Fluent Bit is built around a modular pipeline architecture that enables efficient log collection and processing. Instead of handling logs as a single stream, Fluent Bit processes them through a series of stages, allowing each step to focus on a specific task within the pipeline.
The process begins with Input plugins, which collect logs from various sources such as log files, containers, system services, and Windows Event Logs. Once the logs are ingested, Parsers can be applied to transform raw log messages into structured data. This step is particularly important for converting unstructured text into meaningful fields that can be easily searched, filtered, and analyzed.
After parsing, the Filter layer provides additional processing capabilities. Filters can enrich log records with metadata, remove unnecessary fields, or apply conditional transformations. This stage allows logs to be cleaned, standardized, and prepared before they are forwarded to external systems.
Within the Fluent Bit pipeline, each log entry is represented as a record and assigned a tag. Tags play an important role in determining how records are routed through the pipeline, ensuring that logs reach the appropriate output destination.
Finally, processed records are delivered through Output plugins to external systems such as logging platforms, message queues, or storage backends.
In the architecture presented in this blog, Apache Kafka is used as the primary output destination, providing a scalable and reliable streaming backbone for the collected log data.
This modular approach makes Fluent Bit a highly efficient and flexible solution for log collection in modern, containerized, and distributed environments.
To better understand how Fluent Bit processes log data, the pipeline can be summarized through the following components:
Kafka is a distributed streaming platform designed to handle high-throughput and fault-tolerant data pipelines.
In this architecture, Fluent Bit forwards collected log records to Kafka, where they are stored and streamed for further processing.

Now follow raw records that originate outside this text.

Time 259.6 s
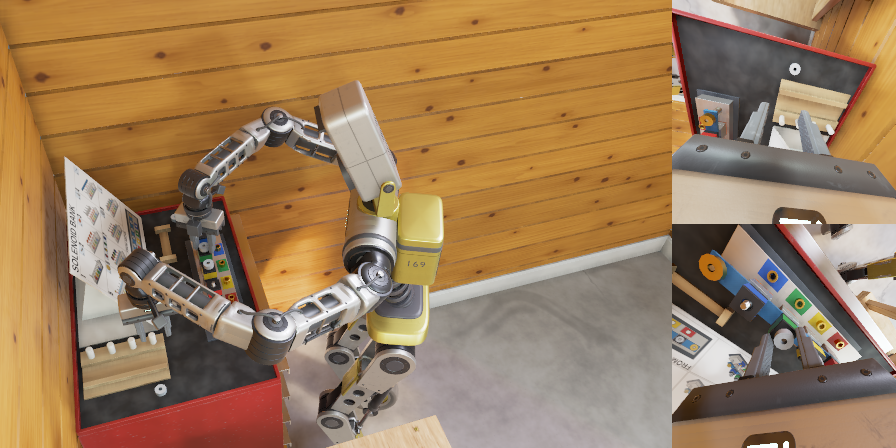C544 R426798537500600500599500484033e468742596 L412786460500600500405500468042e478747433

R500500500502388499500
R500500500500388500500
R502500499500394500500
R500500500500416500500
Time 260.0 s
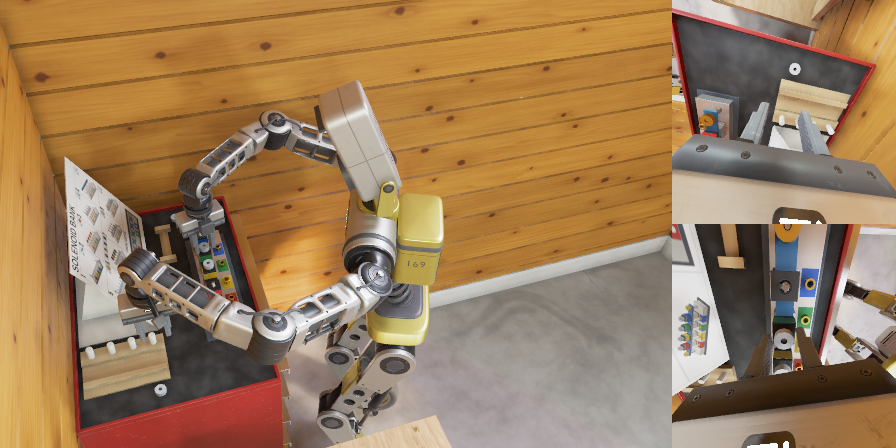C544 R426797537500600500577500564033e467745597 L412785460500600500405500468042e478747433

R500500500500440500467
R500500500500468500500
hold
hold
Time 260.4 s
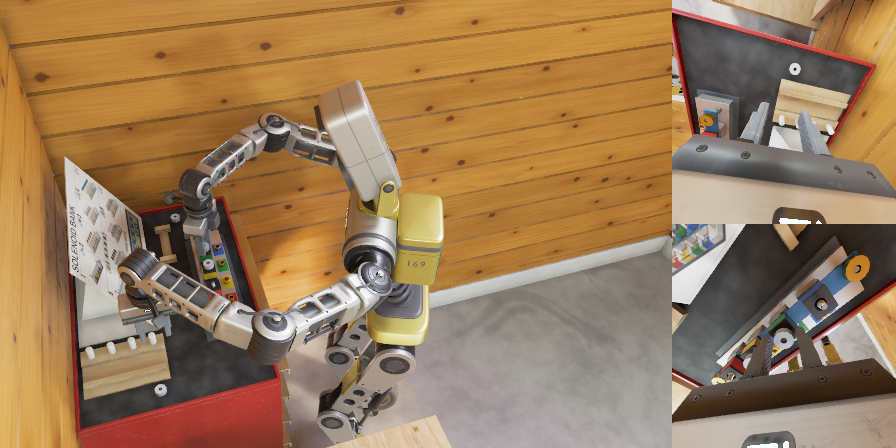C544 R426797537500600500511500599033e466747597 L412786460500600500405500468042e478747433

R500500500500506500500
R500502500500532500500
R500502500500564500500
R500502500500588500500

Kafka organizes data using topics, which act as logical channels for messages. Each topic is divided into multiple partitions, enabling parallel processing and horizontal scalability. These partitions are distributed across brokers, the servers that form the Kafka cluster. Replication across brokers ensures durability and high availability even if individual nodes fail.

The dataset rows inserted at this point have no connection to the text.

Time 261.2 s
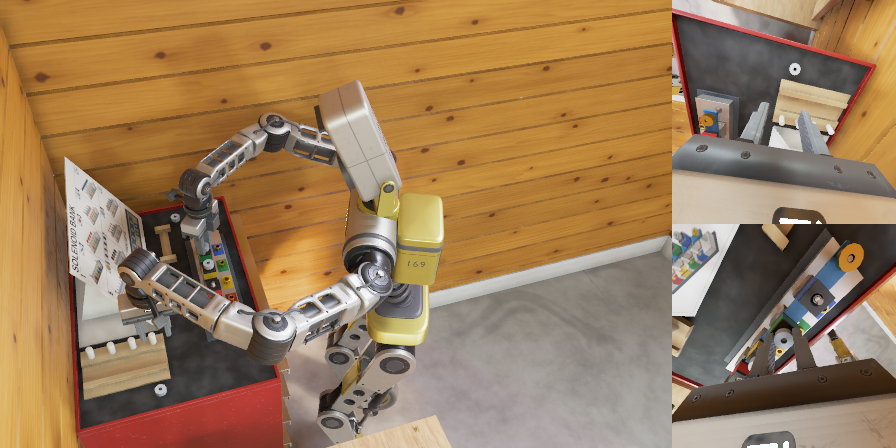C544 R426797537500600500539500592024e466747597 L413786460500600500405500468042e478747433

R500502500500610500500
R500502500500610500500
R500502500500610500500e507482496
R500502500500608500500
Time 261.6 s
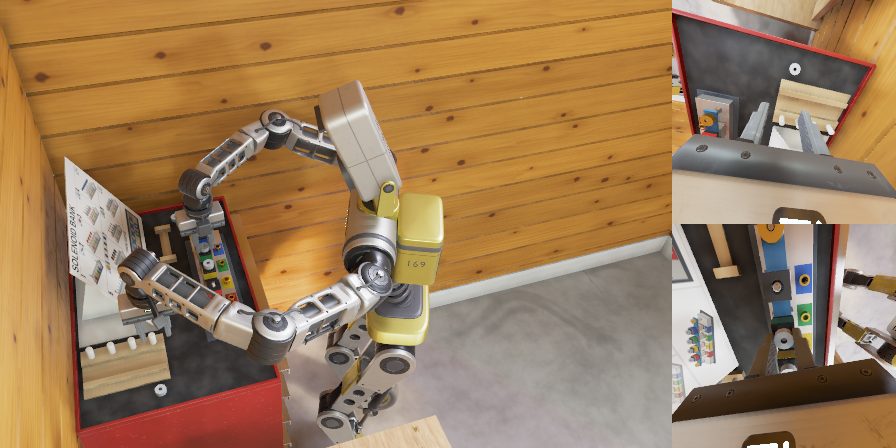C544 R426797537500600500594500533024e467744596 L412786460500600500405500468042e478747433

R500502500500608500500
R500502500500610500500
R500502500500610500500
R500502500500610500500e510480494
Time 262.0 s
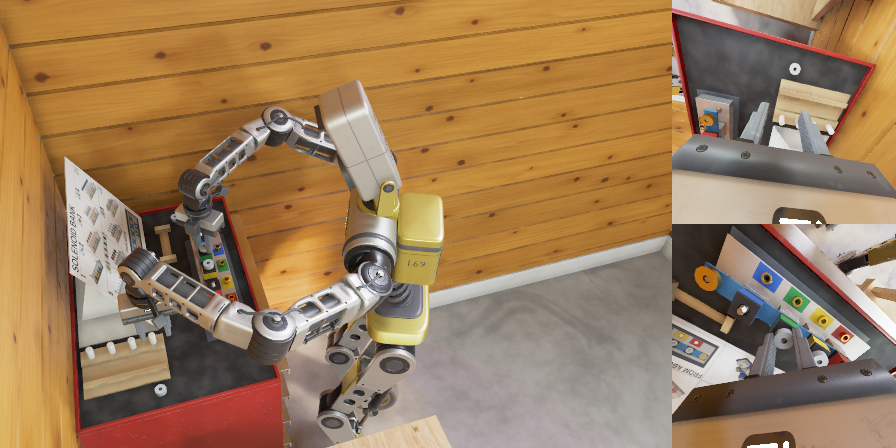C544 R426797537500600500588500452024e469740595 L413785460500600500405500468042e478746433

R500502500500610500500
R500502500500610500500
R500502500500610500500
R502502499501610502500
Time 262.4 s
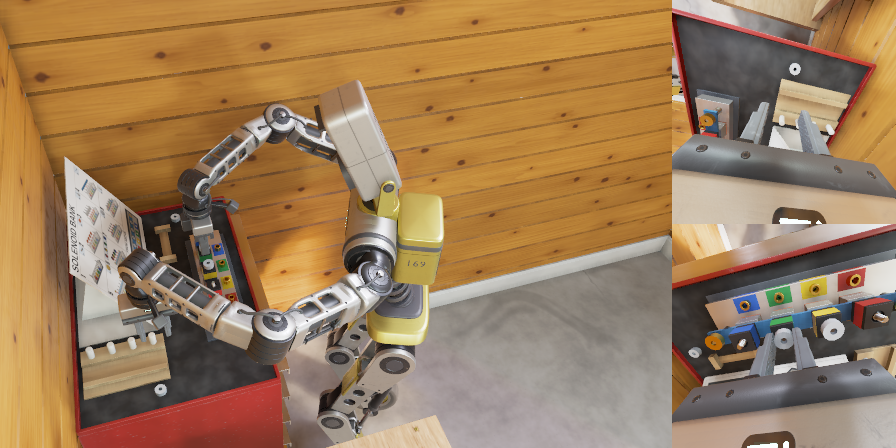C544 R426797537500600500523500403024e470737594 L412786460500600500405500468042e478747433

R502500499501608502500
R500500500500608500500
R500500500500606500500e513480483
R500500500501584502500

Downstream systems read data from Kafka using consumers, which subscribe to topics and process incoming messages. Consumers are often organized into consumer groups, allowing multiple instances to process messages in parallel while balancing the workload.
By combining partitioning, replication, and consumer groups, Kafka provides a reliable and scalable backbone for streaming and processing the log data collected by Fluent Bit.
After introducing the architecture and the core components, we can now move on to the implementation phase. In this section, we will build the real-time log pipeline step by step, starting with the deployment of Kafka.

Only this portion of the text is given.